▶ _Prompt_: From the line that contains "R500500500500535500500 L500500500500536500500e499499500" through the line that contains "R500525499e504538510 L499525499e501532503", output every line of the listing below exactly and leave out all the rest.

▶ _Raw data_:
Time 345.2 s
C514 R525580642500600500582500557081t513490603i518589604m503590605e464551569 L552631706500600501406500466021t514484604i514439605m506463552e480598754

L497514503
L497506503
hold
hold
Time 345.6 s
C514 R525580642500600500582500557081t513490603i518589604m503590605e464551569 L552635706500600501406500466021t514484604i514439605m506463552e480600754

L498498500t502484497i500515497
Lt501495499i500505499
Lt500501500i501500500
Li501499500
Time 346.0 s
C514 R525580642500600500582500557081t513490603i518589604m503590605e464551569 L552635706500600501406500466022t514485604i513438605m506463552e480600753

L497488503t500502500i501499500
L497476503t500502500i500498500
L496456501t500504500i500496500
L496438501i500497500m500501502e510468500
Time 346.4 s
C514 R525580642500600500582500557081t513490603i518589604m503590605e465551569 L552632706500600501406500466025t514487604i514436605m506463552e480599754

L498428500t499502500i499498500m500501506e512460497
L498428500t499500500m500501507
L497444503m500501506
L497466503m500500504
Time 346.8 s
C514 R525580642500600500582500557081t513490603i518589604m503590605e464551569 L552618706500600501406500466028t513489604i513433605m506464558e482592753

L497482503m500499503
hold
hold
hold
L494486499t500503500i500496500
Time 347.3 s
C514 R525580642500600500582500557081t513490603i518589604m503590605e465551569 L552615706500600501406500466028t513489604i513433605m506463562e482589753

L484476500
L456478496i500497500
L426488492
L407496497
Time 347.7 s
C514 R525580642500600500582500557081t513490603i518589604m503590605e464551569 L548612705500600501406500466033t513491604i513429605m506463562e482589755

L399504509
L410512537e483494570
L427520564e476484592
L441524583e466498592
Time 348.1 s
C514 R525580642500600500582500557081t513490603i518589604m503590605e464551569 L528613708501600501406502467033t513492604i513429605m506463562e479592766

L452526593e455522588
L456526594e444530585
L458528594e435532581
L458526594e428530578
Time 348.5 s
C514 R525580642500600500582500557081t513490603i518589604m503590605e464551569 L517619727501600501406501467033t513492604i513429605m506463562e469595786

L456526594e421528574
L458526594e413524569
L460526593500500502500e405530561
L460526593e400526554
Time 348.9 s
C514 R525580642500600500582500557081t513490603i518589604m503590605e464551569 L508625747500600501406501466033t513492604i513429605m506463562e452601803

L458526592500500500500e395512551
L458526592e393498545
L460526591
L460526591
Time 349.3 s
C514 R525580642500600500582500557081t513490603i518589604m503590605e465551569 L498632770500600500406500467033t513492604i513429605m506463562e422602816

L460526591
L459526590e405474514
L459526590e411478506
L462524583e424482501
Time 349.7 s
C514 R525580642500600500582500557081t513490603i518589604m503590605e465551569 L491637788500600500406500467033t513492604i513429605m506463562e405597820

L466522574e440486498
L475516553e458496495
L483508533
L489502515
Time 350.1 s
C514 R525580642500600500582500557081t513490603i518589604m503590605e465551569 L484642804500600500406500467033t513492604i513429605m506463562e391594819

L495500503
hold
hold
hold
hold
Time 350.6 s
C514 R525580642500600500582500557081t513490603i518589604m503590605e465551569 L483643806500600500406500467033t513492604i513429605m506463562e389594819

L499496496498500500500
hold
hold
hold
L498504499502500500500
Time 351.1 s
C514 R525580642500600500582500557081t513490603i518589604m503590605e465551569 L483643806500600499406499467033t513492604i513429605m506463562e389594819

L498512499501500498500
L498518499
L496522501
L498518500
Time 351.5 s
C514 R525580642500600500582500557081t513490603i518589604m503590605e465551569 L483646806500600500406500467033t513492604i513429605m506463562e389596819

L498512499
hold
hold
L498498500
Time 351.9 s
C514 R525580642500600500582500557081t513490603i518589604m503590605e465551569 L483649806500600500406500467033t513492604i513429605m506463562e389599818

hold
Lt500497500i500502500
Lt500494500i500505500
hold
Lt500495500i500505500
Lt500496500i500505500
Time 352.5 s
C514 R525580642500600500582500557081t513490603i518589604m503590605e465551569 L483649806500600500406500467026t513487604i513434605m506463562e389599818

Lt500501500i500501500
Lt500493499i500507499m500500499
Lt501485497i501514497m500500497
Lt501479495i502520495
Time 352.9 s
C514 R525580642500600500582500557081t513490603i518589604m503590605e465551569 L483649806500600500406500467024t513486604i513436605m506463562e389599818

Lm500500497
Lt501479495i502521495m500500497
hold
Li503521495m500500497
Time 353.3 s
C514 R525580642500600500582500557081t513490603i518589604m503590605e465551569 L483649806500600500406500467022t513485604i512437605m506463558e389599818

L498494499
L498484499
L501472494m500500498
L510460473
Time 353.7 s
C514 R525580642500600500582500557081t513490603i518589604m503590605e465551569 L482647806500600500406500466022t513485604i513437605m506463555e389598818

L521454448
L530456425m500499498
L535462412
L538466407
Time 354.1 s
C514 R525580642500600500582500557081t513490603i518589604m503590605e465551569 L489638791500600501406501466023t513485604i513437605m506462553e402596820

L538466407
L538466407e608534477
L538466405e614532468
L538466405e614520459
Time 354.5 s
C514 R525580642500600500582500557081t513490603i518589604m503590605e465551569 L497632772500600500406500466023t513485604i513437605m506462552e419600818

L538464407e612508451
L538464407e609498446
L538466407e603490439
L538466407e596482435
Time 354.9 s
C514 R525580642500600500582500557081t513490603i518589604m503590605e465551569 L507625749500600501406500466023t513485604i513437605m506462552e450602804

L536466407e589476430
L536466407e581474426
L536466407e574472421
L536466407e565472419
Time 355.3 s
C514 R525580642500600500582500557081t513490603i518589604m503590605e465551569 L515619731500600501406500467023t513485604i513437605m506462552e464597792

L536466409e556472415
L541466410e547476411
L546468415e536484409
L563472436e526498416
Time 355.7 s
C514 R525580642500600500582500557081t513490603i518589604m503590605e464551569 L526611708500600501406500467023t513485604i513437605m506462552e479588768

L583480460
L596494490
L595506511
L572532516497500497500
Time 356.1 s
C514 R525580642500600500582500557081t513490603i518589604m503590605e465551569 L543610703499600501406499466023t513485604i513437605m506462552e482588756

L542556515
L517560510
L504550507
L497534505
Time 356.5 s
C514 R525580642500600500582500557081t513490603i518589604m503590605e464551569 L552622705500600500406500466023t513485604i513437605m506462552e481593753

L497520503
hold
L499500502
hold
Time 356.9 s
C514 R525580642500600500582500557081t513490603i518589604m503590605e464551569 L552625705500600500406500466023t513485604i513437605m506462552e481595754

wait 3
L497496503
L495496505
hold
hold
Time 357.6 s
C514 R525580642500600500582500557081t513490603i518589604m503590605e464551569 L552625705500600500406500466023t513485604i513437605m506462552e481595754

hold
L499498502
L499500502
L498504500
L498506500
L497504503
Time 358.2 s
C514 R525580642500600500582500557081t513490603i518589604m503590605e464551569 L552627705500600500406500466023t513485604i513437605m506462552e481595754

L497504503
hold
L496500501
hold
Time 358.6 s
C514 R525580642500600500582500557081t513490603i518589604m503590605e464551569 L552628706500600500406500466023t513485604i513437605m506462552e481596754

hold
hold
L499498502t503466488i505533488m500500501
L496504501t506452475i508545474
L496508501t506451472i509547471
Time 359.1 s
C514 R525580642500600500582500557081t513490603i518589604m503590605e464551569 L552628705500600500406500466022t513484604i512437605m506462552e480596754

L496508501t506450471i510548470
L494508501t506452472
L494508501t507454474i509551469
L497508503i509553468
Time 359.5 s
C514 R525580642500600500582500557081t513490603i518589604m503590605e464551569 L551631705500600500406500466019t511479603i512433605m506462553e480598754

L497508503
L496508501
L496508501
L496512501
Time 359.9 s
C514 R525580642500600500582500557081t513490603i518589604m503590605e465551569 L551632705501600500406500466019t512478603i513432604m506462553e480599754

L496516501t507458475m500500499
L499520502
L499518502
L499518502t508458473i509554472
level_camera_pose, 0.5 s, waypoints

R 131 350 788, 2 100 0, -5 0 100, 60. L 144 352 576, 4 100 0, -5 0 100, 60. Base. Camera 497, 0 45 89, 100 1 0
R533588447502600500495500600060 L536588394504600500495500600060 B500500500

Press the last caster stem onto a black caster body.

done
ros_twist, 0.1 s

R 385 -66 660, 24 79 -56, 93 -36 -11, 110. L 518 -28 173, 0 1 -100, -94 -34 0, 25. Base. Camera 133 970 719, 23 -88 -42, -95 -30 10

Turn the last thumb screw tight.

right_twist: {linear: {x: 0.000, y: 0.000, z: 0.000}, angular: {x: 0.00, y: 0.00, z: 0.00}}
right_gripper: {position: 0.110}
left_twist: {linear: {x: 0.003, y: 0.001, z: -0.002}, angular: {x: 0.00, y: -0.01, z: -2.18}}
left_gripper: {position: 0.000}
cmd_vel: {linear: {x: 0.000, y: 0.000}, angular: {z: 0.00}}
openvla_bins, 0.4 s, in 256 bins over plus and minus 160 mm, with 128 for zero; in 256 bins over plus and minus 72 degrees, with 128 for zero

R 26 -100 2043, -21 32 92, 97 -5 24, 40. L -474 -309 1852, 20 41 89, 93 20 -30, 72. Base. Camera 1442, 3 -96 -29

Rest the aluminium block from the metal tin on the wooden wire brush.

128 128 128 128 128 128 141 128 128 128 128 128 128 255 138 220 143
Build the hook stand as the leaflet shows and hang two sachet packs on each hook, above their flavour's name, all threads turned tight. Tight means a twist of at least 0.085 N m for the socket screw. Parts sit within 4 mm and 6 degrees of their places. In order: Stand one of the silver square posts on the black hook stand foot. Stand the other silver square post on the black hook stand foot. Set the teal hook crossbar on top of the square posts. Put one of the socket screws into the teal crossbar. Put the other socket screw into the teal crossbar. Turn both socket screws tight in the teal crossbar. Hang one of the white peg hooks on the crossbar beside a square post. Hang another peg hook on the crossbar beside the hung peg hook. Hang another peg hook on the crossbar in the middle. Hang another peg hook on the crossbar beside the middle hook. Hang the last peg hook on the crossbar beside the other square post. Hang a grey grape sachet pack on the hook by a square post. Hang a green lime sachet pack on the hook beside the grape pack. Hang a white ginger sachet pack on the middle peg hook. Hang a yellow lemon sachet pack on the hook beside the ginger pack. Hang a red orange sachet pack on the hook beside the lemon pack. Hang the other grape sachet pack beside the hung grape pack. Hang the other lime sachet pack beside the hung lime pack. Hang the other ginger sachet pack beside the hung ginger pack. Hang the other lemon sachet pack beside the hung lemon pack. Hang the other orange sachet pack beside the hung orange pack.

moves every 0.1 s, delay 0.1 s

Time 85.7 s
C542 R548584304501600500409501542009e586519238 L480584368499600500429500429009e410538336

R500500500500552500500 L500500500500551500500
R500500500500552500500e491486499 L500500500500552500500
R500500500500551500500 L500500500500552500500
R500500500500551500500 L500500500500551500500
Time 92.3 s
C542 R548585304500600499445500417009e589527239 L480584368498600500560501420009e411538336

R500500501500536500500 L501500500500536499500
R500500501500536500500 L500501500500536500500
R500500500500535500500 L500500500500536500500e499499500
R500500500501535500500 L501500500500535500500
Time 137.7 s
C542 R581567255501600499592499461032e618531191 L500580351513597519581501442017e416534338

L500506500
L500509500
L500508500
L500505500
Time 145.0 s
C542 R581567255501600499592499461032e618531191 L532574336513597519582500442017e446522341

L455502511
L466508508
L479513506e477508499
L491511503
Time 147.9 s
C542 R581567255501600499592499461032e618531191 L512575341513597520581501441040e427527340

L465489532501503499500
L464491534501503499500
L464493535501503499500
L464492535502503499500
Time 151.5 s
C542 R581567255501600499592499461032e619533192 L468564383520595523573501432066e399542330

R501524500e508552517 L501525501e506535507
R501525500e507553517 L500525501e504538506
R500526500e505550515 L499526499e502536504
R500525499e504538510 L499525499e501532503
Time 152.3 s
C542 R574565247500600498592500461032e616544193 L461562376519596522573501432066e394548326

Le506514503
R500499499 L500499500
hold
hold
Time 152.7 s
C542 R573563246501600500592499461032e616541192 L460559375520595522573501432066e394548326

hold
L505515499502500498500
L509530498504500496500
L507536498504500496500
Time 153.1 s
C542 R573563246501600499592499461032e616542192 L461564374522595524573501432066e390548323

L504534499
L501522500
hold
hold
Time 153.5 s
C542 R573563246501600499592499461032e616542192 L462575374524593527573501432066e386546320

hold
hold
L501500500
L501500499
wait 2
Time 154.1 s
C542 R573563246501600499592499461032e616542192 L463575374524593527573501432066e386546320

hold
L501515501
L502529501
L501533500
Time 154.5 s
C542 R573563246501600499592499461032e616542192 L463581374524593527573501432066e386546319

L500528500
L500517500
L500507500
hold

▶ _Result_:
R500500500500535500500 L500500500500536500500e499499500
R500500500501535500500 L501500500500535500500
Time 137.7 s
C542 R581567255501600499592499461032e618531191 L500580351513597519581501442017e416534338

L500506500
L500509500
L500508500
L500505500
Time 145.0 s
C542 R581567255501600499592499461032e618531191 L532574336513597519582500442017e446522341

L455502511
L466508508
L479513506e477508499
L491511503
Time 147.9 s
C542 R581567255501600499592499461032e618531191 L512575341513597520581501441040e427527340

L465489532501503499500
L464491534501503499500
L464493535501503499500
L464492535502503499500
Time 151.5 s
C542 R581567255501600499592499461032e619533192 L468564383520595523573501432066e399542330

R501524500e508552517 L501525501e506535507
R501525500e507553517 L500525501e504538506
R500526500e505550515 L499526499e502536504
R500525499e504538510 L499525499e501532503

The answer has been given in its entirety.